Open taktoa opened 6 years ago
Given the slow pace of jq development, and without meaning to detract from the worthiness of your suggestion, I'm wondering whether the existing conversion tools (e.g. via yarn global add cbor
or gem install cbor-diag
) aren't in practice adequate, especially given jq's streaming parser for handling ginormous JSON documents. In my experience, given a large JSON-compatible blob, working with such tools to extract the subset of interest as JSON, usually works out well. (Sometimes all that's really needed to get things going is the ability to infer a JSON schema.)
In the case of other formats (e.g. YAML), it's easy enough to create a FORMAT2JSON-jq-JSON2FORMAT tool, and there is something to be said in favor of adhering to that approach -- it keeps the stuff that can be left out of jq, out of jq, thus preventing bloat and hopefully allowing jq developers to expend their limited resources on other things, such as making it better able to handle very large documents :-)
It could be an optional dependency kind of thing.

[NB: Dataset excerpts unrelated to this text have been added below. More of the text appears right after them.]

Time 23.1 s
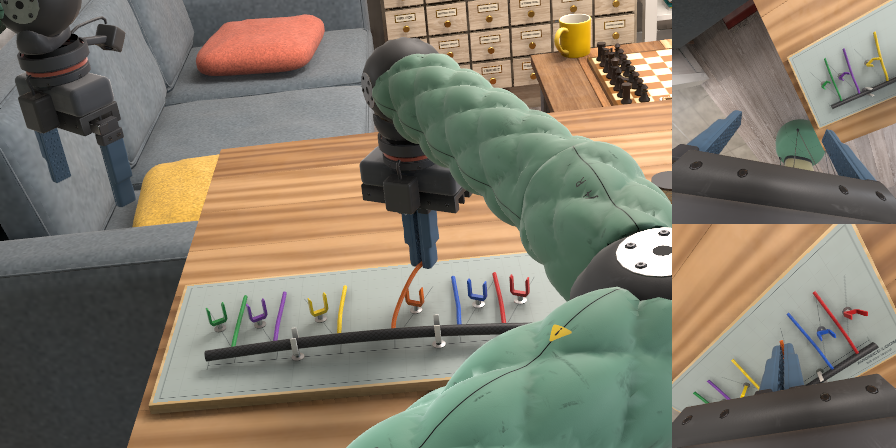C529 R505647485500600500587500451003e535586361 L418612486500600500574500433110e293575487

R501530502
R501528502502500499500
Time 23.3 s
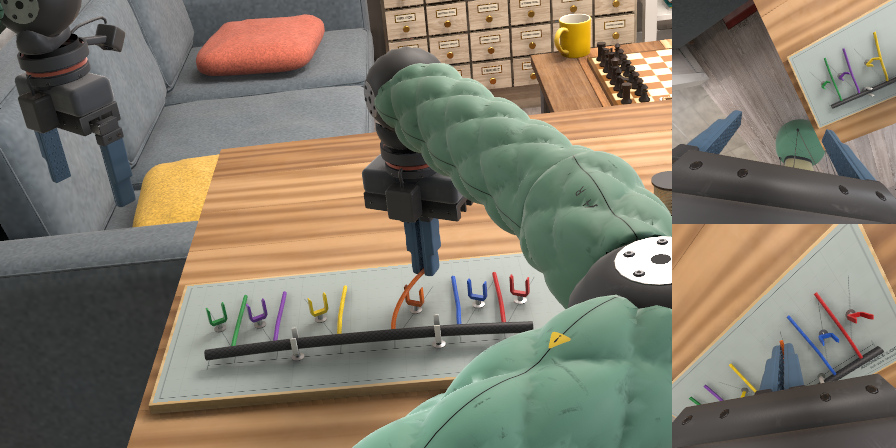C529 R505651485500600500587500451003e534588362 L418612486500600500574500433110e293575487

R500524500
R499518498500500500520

I don't think it'd bloat up the codebase too much; CBOR and msgpack are already basically JSON. If the issue is just manpower I could take a look at writing a PR.

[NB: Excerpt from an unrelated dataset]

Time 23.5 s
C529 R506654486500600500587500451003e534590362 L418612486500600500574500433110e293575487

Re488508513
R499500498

I can’t speak for the maintainers, but this is what I’d suggest you consider: fork jq, and add support for one or more of the formats that are of interest to you. That way, you’ll benefit immediately, and it will be relatively easy to measure the performance impacts, make an informed assessment, and go from there.
By the way, I’d estimate that adding msgpack would add about 10% to the size of the jq binary, with a corresponding increase in the startup time. Since jq is still fast to start, and since lightweightedness is a valued feather in jq’s cap, it seems unlikely that the cost would be judged worthwhile, especially given that there are other contenders.

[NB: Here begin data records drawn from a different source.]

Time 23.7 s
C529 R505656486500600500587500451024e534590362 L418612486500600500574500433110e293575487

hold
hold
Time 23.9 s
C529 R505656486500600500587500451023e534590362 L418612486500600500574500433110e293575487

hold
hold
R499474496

I definitely want support for a range of binary-JSON formats, including PostgreSQL's JSONB.
Q: Parse the whole thing at once, of have a special "external" jv
type with cursors and indexing operations?
I want the latter, especially for formats that support online parsing.
Often I want to use
jq
for munging some dataset that is typically a large array of objects, but I don't want to bear the cost of all the repeated keys or the overhead involved in parsing. For these kinds of situations, I think it would be really useful ifjq
could accept CBOR or msgpack.